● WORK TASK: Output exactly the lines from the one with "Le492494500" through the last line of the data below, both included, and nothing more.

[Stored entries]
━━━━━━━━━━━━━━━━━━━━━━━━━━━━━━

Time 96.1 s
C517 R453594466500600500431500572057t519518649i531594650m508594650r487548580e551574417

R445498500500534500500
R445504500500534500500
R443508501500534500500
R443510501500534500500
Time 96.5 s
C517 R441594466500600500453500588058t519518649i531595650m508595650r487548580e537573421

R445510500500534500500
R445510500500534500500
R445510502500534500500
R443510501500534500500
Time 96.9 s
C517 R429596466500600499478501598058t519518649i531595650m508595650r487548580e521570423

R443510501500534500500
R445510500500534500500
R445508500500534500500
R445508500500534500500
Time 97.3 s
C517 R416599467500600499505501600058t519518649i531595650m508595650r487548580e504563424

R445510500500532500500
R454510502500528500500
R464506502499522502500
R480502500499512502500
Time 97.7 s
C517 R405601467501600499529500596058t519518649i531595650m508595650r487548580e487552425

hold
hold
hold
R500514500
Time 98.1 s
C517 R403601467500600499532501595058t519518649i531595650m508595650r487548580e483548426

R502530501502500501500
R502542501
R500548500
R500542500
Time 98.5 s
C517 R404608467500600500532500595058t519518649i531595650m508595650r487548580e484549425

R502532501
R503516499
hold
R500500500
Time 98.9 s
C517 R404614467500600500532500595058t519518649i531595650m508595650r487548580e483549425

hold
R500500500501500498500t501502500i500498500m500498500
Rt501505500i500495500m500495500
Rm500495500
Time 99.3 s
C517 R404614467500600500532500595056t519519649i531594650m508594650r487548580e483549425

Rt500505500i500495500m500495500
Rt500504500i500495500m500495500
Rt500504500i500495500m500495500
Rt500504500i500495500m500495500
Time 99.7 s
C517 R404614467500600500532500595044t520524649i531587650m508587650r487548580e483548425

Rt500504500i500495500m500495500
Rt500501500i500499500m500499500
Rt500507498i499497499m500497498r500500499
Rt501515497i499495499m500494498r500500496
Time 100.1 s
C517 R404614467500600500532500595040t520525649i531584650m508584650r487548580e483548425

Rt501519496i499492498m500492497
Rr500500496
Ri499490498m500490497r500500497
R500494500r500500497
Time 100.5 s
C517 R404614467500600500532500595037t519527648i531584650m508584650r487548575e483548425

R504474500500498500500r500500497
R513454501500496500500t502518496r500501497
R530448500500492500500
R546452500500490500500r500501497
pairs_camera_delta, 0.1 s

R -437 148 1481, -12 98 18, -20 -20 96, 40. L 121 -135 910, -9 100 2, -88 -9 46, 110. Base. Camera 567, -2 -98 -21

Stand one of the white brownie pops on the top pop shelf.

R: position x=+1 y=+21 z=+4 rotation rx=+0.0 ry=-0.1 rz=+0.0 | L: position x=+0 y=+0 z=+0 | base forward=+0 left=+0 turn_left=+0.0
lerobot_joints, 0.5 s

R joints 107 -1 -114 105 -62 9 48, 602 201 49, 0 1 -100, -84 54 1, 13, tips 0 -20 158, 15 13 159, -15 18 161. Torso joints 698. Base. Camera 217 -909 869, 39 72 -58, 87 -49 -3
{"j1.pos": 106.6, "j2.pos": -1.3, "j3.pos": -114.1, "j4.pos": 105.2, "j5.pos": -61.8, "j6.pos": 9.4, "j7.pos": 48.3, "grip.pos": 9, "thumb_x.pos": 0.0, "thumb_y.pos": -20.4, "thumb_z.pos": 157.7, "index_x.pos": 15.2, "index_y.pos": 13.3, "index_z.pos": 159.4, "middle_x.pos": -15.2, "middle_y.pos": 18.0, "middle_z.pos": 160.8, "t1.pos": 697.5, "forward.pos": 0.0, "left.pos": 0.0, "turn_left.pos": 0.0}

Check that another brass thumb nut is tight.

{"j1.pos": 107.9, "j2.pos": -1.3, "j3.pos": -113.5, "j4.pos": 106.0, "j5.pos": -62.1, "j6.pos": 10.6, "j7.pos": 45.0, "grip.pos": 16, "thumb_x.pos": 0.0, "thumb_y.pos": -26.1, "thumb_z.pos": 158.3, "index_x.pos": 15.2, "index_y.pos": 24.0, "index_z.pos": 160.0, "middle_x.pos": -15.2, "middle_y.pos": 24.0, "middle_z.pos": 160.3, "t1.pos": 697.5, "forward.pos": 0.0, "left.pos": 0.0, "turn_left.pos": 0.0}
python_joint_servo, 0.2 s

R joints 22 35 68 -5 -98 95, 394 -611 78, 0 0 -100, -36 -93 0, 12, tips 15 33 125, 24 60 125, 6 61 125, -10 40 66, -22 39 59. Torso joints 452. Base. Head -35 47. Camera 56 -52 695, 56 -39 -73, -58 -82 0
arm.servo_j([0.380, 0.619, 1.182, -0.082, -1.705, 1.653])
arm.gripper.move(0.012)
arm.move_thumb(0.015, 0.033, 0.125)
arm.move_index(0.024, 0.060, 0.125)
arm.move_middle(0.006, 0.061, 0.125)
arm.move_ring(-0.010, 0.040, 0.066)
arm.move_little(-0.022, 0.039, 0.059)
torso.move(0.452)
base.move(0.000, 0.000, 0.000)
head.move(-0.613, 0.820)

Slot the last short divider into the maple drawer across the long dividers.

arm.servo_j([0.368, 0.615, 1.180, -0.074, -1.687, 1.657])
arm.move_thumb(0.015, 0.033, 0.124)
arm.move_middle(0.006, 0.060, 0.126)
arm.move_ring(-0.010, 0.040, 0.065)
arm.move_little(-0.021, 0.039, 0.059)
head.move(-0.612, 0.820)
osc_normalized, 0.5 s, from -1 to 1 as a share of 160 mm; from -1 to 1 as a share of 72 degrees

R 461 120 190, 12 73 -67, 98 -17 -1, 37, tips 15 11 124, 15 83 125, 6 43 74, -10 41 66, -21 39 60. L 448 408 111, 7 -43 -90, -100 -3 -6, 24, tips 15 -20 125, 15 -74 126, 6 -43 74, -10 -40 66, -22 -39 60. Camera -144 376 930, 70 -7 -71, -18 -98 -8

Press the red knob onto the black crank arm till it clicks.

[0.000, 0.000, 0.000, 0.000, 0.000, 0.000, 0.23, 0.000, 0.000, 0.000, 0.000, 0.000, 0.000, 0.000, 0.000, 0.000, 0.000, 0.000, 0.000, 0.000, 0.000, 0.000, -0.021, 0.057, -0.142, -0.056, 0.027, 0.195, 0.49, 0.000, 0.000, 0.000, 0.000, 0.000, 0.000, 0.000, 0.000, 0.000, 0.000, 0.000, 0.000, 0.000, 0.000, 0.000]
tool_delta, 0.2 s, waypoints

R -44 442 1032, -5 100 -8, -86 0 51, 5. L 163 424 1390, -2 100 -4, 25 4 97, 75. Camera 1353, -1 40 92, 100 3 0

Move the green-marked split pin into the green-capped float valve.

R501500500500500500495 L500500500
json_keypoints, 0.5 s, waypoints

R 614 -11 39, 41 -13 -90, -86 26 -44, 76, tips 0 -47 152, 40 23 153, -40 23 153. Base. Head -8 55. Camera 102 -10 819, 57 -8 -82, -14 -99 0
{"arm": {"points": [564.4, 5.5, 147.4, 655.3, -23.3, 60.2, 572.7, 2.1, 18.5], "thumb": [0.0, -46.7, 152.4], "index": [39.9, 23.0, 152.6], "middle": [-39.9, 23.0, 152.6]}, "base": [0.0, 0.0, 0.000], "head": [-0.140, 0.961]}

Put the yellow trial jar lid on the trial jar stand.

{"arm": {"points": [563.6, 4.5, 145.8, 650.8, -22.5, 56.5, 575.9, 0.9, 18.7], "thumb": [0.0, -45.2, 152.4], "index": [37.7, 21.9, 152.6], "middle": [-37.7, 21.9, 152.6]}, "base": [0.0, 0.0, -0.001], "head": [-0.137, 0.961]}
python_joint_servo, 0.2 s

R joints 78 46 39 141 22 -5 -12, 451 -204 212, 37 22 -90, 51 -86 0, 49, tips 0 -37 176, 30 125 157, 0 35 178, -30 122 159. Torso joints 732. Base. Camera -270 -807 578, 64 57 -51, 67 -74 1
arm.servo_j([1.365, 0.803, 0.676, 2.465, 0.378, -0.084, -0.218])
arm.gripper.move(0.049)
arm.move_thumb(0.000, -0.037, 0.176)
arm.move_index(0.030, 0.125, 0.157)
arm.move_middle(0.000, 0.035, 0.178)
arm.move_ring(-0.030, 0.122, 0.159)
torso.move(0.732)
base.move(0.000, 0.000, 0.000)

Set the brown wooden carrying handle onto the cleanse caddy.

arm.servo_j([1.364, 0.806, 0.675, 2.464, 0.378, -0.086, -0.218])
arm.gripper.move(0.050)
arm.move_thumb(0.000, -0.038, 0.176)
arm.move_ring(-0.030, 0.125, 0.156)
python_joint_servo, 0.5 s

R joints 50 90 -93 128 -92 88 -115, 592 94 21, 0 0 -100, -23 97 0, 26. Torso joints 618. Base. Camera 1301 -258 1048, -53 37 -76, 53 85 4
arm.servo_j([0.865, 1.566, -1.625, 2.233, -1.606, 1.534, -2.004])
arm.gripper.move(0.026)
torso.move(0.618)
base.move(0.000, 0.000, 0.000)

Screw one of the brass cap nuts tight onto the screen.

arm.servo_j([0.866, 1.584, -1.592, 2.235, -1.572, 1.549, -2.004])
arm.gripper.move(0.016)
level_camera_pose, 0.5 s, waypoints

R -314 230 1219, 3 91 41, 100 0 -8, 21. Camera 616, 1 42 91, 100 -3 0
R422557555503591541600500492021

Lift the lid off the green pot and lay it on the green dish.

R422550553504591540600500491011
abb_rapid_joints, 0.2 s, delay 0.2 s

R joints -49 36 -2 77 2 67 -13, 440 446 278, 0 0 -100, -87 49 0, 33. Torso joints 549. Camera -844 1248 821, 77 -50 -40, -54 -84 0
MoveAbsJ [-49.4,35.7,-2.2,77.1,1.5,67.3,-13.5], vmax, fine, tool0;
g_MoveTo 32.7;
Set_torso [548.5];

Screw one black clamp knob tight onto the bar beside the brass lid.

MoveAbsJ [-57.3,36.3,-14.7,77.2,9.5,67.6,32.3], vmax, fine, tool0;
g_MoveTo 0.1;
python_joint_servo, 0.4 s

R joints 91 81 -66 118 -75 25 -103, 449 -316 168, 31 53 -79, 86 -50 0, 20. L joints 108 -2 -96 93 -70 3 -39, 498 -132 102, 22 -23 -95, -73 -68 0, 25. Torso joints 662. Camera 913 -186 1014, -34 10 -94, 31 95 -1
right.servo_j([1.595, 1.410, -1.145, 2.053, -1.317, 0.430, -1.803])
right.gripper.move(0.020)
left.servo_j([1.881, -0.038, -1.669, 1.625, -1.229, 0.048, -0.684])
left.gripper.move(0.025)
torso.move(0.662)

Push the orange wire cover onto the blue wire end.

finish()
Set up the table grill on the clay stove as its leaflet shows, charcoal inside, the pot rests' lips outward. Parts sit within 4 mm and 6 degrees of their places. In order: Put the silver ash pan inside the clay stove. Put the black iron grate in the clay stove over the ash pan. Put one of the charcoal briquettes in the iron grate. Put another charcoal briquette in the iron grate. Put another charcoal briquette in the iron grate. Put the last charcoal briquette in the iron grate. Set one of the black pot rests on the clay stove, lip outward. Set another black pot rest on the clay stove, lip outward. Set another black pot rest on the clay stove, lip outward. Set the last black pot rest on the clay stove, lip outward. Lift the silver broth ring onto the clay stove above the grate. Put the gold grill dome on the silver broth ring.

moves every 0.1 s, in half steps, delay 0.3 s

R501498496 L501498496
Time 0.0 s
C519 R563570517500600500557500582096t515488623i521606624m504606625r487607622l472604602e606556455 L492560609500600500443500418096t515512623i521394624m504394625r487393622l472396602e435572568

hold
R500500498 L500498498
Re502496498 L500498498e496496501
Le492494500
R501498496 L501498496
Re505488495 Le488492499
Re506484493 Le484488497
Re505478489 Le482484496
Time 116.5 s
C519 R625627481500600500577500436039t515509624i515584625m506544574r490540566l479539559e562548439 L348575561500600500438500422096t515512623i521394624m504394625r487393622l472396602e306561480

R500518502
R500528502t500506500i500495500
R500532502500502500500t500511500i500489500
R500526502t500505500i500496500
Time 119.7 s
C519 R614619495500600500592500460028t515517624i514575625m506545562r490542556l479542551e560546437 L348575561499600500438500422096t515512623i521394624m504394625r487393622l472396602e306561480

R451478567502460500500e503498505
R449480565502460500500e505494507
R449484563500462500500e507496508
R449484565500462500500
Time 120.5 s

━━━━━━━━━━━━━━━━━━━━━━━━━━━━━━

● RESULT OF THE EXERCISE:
Le492494500
R501498496 L501498496
Re505488495 Le488492499
Re506484493 Le484488497
Re505478489 Le482484496
Time 116.5 s
C519 R625627481500600500577500436039t515509624i515584625m506544574r490540566l479539559e562548439 L348575561500600500438500422096t515512623i521394624m504394625r487393622l472396602e306561480

R500518502
R500528502t500506500i500495500
R500532502500502500500t500511500i500489500
R500526502t500505500i500496500
Time 119.7 s
C519 R614619495500600500592500460028t515517624i514575625m506545562r490542556l479542551e560546437 L348575561499600500438500422096t515512623i521394624m504394625r487393622l472396602e306561480

R451478567502460500500e503498505
R449480565502460500500e505494507
R449484563500462500500e507496508
R449484565500462500500
Time 120.5 s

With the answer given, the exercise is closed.